Le raconteur de cœurs se distingue du raconteur de c(arabist)ouilles. Même si l’objet sur lequel se portent les racontars est sensiblement de la même forme quoique de dimensions différentes, l’un sert à la reproduction, l’autre à l’entretien de la vie. Si la distinction est faible, elle n’en est pas moins essentielle.
Le raconteur de couilles consigne des histoires de spermatozoïdes, forcément vi(ri)les et virales même si, d’après une légende pubienne, un seul finira la course en tête. On ne prête qu’aux vainqueurs. Le raconteur de couilles est volontiers trivial, tribal et balourd. Il a une tête de testicule mais sans cerveau, ce qui lui donne un crâne plat appréhendant le monde de façon binaire. Il aime l’entrefesse et la compagnie, les festivals et la cochonnerie. Il s’aide volontiers d’adjuvants pour mieux raconter, mieux saouler. Il croit mâlifier l’existence, alors qu’il ne fait que l’abâtardir, la rabaisser, la porter six pieds sous terre. C’est un fossoyeur de la joie.

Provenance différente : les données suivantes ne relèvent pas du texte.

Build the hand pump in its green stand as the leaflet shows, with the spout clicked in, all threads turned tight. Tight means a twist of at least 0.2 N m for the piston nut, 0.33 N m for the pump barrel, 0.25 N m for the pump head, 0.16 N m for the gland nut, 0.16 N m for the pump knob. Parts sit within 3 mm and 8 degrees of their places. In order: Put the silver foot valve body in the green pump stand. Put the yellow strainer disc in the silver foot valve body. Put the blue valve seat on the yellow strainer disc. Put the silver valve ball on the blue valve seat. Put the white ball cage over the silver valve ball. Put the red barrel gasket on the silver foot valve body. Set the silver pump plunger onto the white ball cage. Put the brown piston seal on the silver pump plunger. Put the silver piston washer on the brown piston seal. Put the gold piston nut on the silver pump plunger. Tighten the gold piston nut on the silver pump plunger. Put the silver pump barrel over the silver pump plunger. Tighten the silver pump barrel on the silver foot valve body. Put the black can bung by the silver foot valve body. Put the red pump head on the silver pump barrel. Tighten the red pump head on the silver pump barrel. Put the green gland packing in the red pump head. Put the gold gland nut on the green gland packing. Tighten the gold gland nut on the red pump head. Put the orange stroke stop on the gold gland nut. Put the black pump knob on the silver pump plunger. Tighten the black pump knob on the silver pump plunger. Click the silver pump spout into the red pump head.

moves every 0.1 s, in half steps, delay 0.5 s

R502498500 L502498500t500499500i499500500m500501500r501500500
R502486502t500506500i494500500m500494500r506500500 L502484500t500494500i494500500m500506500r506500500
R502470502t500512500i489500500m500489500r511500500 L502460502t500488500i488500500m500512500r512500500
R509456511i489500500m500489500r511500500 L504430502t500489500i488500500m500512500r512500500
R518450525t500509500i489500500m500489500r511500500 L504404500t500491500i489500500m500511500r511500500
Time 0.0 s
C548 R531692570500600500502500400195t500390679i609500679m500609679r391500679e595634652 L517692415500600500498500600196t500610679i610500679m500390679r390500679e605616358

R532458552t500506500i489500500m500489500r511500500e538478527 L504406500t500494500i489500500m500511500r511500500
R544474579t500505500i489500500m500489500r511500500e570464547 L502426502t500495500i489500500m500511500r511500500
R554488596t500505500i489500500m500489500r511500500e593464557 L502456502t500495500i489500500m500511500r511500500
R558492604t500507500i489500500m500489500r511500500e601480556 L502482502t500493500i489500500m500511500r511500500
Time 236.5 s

Le raconteur de cœurs narre des histoires d’artères et d’aortes, de veines et de ventricules, de pression sanguine, de valves qu’on ouvre et qu’on claque, d’oxygénation en milieu fermé ; c’est plus technique et moins bandant. On peut aussi y voir des branches et des racines nouant des liaisons. Le raconteur de cœurs ne s’afflige pas, il laisse cela aux rapporteurs de calembredaines, aux avaleurs de couleuvres et de comploteries. Il n’évite pas les sujets qui lâchent et peinent les cœurs. C’est un matérialiste pur jus. Avec lui, pas d’effusions inutiles, pas d’orgasme existentiel : il laisse les illusions au bagnard. C’est un spinoziste convaincu.
En adepte du libre arbitre, La Fabrique des Métiers vous fournit tous les éléments pour faire votre choix entre les deux raconteurs.
Mais entre l’emmielleur et émulateur, on sait bien pour lequel vous opterez.